Psychiatric help was organised for the accused man and for the boys, while the Department of Education and other authorities were informed, he said.

There was another allegation against another member of the order some time later that year, he added.

In 1990, Father James Flynn, now the order's superior general in Rome but then its provincial in Ireland, apologised for the treatment of boys at "old Ferryhouse" (St Joseph's in Clonmel).

Speaking at the opening of a refurbished St Joseph's that year, in the company of then minister for education, Ms O'Rourke, and then ceann comhairle, Mr Seán Treacy, Father Flynn said the regime at the old school had been of "extreme severity, even brutality" and asked, on behalf of the order, for forgiveness.

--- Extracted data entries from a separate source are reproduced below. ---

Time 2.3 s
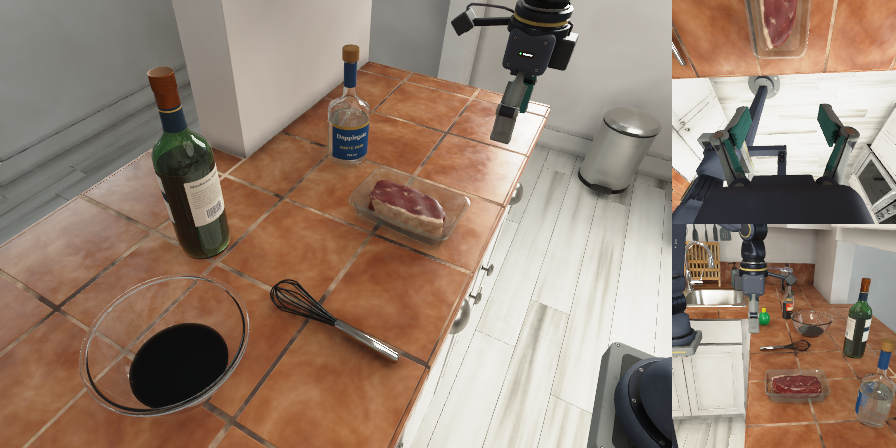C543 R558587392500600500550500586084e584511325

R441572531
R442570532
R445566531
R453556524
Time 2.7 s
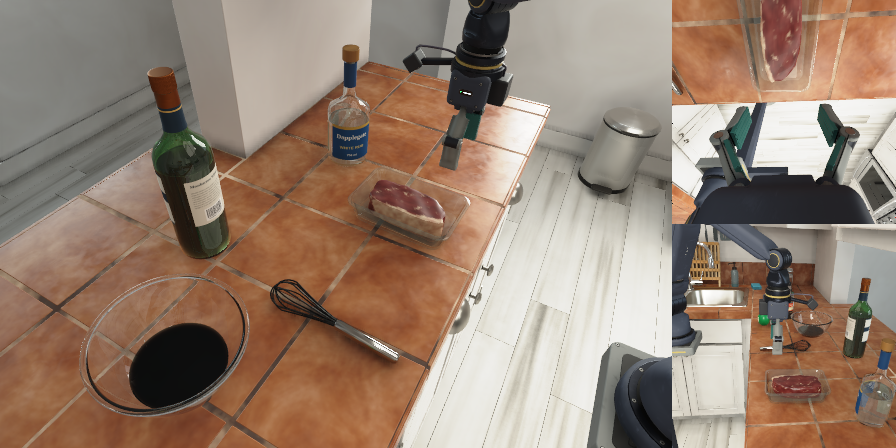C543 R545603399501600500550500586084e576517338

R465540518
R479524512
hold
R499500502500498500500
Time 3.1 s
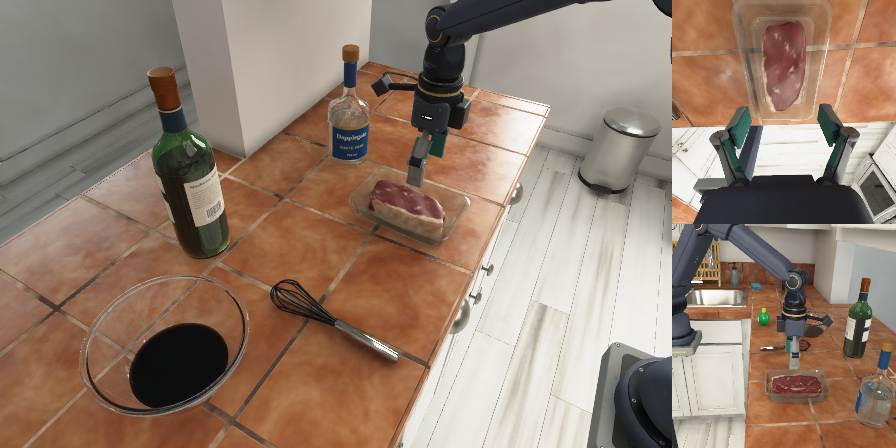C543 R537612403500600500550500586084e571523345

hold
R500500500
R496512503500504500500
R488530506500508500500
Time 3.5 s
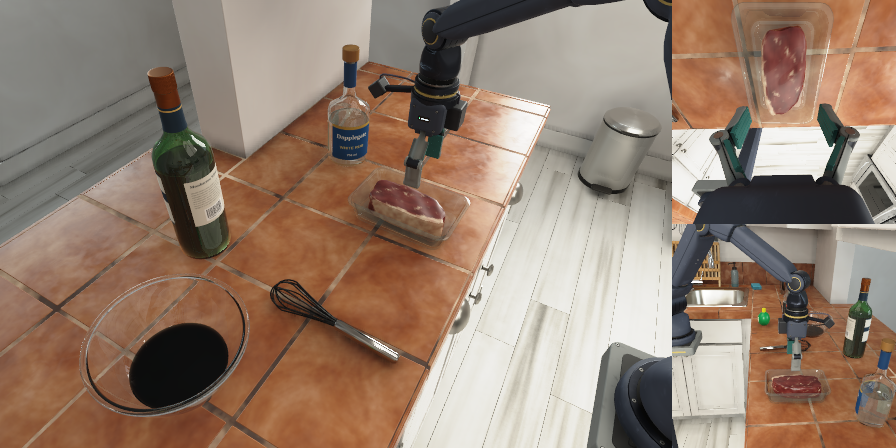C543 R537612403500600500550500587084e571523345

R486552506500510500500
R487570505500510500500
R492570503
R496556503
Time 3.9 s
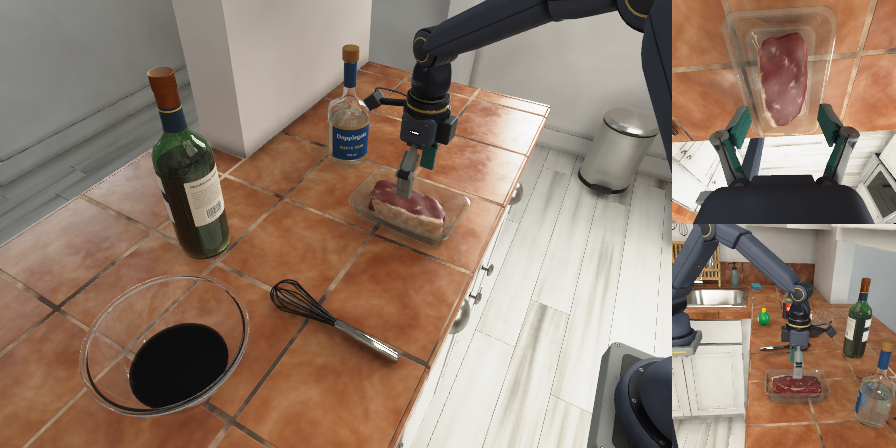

Father O'Reilly said that through the 1990s, as more and more survivors came forward, the order had to accept that there "were children who were abused in our institutions in the past". Sexual and physical abuse were involved, at St Joseph's Clonmel mainly, he said, while things were "not as clear" at Upton.

Through the 1990s also, the order began apologising for this, mainly through the media, and then in a formal public apology in 1999, he said. They had to accept "there was quite an amount of truth in what people were saying to us, perhaps even more than we knew at that stage".

He said the order agreed to contribute to the Government redress scheme "guided by the maxim 'do no more harm'."